From 7cbc6c697c20d396491ff8902429bccf71579ffd Mon Sep 17 00:00:00 2001
From: Song367 <601337784@qq.com>
Date: Thu, 19 Mar 2026 22:56:53 +0800
Subject: [PATCH] =?UTF-8?q?=E9=85=8D=E7=BD=AE=E6=8F=90=E7=A4=BA=E8=AF=8D?=
MIME-Version: 1.0
Content-Type: text/plain; charset=UTF-8
Content-Transfer-Encoding: 8bit

---
 src/server/videoSubtitleGeneration.test.ts |  3 +++
 src/server/videoSubtitleGeneration.ts      | 27 ++++++++++++++++++----
 2 files changed, 25 insertions(+), 5 deletions(-)

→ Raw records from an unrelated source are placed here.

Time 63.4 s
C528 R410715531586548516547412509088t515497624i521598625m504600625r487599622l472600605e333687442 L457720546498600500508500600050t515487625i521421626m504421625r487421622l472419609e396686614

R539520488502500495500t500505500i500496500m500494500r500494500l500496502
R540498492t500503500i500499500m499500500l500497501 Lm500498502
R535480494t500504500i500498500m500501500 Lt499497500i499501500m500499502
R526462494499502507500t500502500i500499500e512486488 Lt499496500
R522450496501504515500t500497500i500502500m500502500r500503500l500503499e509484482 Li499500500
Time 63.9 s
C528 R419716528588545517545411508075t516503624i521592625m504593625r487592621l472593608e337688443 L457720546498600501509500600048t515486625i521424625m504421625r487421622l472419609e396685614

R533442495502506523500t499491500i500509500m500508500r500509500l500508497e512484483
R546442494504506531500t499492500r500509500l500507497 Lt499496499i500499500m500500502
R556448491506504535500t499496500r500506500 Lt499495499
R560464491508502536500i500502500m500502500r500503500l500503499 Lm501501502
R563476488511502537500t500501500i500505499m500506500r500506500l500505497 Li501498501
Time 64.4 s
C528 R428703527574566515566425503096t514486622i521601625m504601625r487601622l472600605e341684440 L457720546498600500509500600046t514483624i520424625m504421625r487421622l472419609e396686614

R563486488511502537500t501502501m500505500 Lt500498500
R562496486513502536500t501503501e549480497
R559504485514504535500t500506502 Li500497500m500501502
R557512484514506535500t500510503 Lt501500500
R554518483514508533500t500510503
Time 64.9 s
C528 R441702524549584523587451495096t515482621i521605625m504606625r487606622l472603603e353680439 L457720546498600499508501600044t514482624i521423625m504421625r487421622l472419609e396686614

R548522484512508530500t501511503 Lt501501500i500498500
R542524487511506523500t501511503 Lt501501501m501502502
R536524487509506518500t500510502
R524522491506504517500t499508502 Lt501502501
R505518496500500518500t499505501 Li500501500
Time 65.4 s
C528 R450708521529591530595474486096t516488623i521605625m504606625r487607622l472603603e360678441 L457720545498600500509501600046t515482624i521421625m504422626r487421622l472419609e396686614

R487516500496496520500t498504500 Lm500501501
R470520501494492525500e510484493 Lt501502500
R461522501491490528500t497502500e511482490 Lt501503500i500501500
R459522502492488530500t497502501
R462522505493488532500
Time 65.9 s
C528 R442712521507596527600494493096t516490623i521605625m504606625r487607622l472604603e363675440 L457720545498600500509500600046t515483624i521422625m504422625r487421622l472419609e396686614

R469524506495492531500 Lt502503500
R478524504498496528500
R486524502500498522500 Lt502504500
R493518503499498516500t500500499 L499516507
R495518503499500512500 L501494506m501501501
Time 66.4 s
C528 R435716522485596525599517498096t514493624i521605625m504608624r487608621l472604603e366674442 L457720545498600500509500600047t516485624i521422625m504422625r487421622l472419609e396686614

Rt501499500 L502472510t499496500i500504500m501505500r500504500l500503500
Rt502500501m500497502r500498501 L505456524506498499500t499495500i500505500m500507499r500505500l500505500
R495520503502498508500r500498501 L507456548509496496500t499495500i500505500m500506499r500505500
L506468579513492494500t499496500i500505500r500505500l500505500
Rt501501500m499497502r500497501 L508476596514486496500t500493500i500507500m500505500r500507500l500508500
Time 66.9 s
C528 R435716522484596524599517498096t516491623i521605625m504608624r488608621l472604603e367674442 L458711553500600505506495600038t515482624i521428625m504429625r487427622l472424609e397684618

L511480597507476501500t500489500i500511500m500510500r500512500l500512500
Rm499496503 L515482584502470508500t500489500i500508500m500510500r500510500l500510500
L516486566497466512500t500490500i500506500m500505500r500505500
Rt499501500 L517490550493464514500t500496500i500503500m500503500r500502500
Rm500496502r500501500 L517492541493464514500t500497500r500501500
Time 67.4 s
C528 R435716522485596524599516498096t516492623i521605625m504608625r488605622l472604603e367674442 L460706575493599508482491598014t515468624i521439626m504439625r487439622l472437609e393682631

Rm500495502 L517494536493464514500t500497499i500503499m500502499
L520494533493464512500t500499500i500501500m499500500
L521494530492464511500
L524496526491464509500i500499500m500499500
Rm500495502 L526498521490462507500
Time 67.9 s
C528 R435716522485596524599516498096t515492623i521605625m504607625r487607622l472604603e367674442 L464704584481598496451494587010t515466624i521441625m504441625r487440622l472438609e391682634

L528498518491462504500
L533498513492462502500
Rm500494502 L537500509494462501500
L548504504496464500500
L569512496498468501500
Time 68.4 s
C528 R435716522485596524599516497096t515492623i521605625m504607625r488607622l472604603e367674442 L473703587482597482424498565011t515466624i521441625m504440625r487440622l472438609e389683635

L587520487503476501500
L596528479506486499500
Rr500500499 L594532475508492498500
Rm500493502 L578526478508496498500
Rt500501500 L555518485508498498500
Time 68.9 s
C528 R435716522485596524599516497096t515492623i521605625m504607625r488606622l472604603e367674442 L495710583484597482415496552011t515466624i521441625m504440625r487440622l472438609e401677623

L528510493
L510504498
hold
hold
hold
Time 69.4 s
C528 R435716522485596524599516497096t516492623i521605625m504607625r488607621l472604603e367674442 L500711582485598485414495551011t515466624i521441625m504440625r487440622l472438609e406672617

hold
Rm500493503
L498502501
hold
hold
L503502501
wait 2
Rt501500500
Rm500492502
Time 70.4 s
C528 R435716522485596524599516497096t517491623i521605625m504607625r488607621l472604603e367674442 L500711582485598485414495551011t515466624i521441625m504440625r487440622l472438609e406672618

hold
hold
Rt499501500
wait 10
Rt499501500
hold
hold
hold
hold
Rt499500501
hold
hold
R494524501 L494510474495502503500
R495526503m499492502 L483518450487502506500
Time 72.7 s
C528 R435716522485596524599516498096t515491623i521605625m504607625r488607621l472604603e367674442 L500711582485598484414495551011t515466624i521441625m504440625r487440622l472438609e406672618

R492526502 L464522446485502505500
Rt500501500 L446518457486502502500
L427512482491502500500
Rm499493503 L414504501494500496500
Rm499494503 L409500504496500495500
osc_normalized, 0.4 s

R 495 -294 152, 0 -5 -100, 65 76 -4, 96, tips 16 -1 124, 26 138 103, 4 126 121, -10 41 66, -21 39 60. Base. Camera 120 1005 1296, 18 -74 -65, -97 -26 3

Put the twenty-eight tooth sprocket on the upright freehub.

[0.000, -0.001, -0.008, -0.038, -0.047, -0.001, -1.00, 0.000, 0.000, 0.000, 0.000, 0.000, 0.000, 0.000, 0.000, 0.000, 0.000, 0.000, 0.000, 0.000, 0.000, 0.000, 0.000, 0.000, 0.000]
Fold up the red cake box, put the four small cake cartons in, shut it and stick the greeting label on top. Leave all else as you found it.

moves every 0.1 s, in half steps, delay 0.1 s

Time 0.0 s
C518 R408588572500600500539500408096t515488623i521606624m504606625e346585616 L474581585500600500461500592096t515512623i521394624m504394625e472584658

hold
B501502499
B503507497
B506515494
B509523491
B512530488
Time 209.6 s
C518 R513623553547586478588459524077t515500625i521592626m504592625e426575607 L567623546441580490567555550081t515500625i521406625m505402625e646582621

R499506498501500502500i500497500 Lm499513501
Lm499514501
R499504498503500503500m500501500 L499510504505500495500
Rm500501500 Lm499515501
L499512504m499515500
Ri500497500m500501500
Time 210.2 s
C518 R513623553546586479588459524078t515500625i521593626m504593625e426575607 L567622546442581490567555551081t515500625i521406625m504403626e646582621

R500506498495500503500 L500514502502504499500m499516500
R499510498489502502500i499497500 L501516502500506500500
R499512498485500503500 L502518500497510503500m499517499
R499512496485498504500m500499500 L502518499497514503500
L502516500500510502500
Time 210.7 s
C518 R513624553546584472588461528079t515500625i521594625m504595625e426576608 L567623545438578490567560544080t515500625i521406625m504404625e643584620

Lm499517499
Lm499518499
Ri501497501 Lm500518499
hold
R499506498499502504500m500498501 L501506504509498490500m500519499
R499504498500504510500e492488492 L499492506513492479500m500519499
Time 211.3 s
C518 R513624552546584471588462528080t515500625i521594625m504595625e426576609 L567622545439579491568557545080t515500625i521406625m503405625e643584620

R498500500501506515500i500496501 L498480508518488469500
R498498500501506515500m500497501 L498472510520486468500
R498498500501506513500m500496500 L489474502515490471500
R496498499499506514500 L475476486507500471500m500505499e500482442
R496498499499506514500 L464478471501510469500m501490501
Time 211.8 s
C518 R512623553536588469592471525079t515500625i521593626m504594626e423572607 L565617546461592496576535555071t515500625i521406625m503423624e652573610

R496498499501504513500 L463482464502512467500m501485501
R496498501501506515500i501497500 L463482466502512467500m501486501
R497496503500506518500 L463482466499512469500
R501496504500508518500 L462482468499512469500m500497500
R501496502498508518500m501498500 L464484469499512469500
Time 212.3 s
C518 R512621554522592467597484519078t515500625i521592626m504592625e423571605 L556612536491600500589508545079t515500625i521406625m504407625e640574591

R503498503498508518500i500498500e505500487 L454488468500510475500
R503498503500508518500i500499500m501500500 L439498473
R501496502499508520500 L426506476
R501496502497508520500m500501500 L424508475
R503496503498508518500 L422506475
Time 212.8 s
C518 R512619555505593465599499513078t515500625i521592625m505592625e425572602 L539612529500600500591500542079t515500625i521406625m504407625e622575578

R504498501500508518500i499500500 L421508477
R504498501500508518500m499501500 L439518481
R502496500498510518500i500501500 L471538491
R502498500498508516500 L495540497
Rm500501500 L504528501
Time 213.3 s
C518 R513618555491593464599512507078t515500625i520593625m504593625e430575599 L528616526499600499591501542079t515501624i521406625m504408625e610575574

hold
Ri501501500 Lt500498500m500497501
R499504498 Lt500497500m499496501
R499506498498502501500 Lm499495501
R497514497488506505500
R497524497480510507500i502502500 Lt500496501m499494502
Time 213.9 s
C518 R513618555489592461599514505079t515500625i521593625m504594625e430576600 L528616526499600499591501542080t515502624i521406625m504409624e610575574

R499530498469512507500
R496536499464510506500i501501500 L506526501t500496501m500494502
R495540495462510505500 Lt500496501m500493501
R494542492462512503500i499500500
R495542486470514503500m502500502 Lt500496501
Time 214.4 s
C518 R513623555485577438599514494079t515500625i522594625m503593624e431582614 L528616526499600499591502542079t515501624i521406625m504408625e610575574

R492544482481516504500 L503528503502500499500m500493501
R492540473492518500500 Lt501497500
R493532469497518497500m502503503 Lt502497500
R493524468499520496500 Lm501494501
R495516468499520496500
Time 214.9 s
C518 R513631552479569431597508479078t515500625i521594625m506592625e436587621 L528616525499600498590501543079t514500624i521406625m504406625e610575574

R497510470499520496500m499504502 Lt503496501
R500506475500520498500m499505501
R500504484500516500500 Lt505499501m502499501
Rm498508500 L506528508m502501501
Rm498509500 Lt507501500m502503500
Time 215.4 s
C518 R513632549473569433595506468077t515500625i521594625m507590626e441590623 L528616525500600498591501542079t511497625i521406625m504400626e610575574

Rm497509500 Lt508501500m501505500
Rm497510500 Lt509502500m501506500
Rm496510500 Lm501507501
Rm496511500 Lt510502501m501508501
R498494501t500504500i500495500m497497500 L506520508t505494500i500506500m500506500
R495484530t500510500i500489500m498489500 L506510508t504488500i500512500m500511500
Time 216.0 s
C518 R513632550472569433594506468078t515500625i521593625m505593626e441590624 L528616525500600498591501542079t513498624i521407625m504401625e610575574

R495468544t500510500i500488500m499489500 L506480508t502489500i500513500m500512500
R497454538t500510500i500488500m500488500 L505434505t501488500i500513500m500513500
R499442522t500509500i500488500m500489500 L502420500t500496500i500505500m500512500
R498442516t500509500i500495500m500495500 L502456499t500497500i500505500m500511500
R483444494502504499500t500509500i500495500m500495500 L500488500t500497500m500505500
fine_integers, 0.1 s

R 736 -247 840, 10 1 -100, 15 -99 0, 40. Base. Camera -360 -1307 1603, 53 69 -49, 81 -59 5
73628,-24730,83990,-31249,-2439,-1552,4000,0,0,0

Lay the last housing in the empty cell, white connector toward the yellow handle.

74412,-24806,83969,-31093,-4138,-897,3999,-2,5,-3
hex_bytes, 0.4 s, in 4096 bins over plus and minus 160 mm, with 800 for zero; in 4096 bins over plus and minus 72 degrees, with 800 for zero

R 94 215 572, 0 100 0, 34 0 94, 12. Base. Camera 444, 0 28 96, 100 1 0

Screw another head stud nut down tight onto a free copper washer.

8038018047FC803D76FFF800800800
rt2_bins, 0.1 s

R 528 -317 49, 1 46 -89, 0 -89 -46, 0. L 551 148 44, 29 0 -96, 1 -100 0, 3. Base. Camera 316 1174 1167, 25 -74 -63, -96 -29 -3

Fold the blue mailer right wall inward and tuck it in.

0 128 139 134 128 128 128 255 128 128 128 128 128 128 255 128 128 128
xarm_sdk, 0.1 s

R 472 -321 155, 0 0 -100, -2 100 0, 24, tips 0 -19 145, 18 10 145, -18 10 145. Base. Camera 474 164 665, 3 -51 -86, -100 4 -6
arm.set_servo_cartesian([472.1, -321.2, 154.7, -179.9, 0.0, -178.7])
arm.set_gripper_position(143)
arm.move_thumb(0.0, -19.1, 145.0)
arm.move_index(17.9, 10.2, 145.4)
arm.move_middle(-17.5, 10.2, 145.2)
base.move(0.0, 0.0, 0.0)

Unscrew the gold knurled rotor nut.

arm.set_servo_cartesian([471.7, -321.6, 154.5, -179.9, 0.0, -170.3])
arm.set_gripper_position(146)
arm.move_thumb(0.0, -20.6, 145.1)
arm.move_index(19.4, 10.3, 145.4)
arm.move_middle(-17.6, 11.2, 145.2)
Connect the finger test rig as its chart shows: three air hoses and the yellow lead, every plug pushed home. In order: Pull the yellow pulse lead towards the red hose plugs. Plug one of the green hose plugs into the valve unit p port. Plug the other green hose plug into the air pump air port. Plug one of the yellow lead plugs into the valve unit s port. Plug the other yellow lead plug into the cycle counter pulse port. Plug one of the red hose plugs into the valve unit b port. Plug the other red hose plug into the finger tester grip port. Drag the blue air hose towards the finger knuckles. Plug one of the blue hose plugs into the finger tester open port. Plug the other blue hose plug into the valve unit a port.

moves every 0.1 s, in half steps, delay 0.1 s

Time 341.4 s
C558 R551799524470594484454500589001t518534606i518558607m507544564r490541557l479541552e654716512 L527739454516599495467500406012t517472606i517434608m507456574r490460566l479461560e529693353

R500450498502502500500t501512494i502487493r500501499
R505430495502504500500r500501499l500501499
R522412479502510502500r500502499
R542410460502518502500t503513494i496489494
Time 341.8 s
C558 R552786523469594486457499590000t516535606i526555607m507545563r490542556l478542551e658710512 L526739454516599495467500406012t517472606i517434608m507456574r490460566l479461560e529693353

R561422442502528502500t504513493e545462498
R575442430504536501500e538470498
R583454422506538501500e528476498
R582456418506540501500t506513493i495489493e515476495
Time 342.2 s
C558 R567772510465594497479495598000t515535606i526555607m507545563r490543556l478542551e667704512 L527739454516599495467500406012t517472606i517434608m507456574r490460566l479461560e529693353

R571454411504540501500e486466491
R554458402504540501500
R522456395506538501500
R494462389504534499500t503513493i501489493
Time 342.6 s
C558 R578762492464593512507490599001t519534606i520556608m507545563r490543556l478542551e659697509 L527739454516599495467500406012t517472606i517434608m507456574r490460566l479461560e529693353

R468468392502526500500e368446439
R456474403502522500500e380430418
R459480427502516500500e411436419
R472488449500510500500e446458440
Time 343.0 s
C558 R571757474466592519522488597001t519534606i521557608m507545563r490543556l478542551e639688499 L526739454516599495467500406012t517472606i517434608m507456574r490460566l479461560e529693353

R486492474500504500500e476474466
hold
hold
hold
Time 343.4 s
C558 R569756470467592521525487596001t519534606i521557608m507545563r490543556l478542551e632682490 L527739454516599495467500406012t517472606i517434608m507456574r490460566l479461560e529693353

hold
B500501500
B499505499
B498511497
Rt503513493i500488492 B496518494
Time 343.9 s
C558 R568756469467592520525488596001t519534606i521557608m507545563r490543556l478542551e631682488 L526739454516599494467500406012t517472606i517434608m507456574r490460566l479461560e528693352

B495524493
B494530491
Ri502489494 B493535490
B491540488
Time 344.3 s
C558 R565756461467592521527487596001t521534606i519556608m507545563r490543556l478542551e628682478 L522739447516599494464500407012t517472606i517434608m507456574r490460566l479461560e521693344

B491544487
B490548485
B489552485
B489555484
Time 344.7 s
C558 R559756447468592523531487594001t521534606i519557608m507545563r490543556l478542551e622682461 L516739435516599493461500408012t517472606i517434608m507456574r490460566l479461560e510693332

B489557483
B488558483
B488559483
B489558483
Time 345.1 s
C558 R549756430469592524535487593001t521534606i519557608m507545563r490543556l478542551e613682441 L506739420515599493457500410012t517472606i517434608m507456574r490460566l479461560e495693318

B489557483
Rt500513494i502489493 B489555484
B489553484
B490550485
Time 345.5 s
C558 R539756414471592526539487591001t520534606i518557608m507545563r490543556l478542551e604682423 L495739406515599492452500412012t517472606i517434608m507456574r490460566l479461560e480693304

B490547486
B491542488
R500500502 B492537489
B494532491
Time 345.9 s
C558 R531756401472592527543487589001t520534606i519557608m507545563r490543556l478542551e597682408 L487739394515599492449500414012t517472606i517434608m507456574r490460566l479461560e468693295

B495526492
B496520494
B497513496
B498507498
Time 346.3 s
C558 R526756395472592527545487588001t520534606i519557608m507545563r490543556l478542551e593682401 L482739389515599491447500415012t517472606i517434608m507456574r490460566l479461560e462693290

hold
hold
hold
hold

diff --git a/src/server/videoSubtitleGeneration.test.ts b/src/server/videoSubtitleGeneration.test.ts
index 7dc2b87..e2e339b 100644
--- a/src/server/videoSubtitleGeneration.test.ts
+++ b/src/server/videoSubtitleGeneration.test.ts
@@ -124,6 +124,9 @@ describe('generateSubtitlesFromVideo', () => {
     expect(payload.input[0].content[0].text).toContain('"ttsText":');
     expect(payload.input[0].content[0].text).toContain('"ttsLanguage":');
     expect(payload.input[0].content[0].text).toContain('translatedText must always be English');
+    expect(payload.input[0].content[0].text).toContain('originalText must be a faithful transcription of the actually audible speech');
+    expect(payload.input[0].content[0].text).toContain('Do not rewrite, summarize, polish, correct, or paraphrase');
+    expect(payload.input[0].content[0].text).toContain('Do not infer hidden dialogue from context, visuals, plot, or likely meaning');
 
     expect(payload.input[1].role).toBe('user');
     expect(payload.input[1].content[0]).toEqual({
diff --git a/src/server/videoSubtitleGeneration.ts b/src/server/videoSubtitleGeneration.ts
index 38ef7fc..7fa134b 100644
--- a/src/server/videoSubtitleGeneration.ts
+++ b/src/server/videoSubtitleGeneration.ts
@@ -185,20 +185,35 @@ The duration of a single subtitle item should usually not exceed 3 to 5 seconds.
 Accurately identify the speaker label and speaker gender.
 Gender must be either "male" or "female".
 
-5. Translation Rules:
+5. Transcription Fidelity Rules:
+- originalText must be a faithful transcription of the actually audible speech.
+- Do not rewrite, summarize, polish, correct, or paraphrase the spoken content in originalText.
+- Do not add words that are not clearly supported by the audio.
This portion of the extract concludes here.